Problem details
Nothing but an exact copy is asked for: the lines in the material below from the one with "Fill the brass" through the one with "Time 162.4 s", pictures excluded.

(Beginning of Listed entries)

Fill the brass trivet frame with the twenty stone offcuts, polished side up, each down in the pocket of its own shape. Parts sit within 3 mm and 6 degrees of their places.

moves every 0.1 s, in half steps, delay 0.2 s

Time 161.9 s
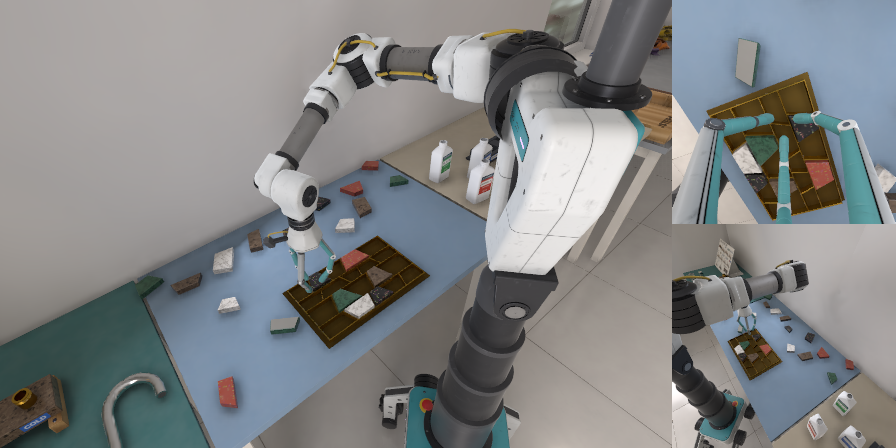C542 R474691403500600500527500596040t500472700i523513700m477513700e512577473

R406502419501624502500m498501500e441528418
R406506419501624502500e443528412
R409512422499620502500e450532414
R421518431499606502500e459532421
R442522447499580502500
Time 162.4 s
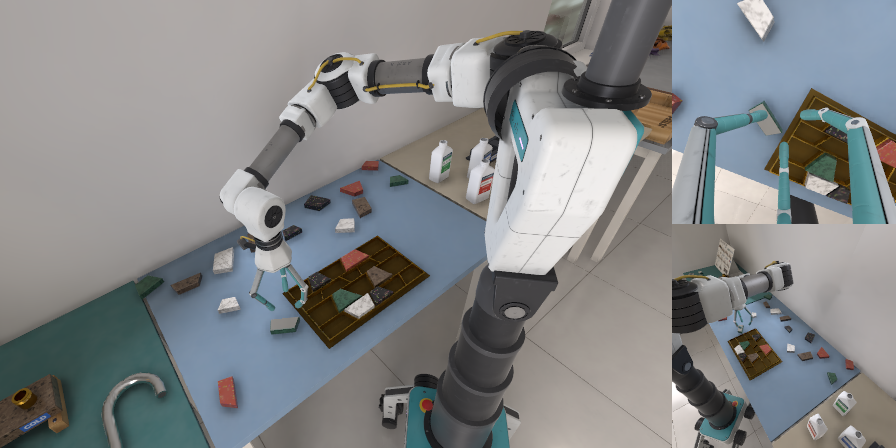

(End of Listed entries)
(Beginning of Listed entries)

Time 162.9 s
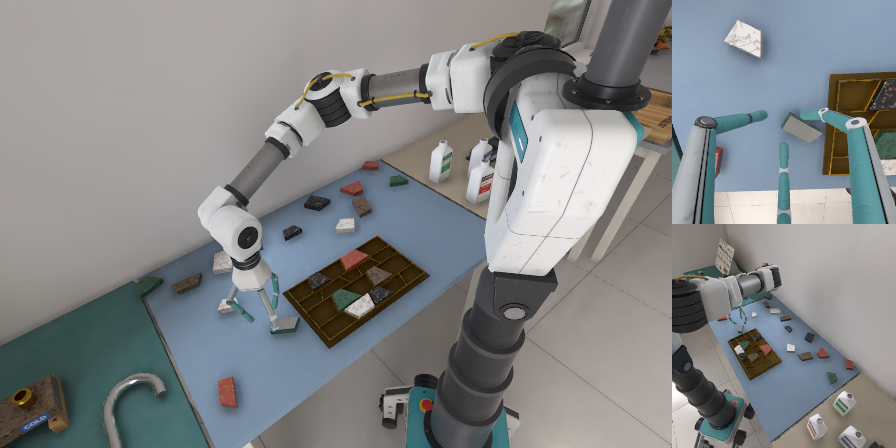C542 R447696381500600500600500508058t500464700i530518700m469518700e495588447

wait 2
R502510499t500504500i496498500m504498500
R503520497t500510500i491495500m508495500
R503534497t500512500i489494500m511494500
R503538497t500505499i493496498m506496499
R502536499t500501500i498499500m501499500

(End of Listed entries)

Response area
Fill the brass trivet frame with the twenty stone offcuts, polished side up, each down in the pocket of its own shape. Parts sit within 3 mm and 6 degrees of their places.

moves every 0.1 s, in half steps, delay 0.2 s

Time 161.9 s
C542 R474691403500600500527500596040t500472700i523513700m477513700e512577473

R406502419501624502500m498501500e441528418
R406506419501624502500e443528412
R409512422499620502500e450532414
R421518431499606502500e459532421
R442522447499580502500
Time 162.4 s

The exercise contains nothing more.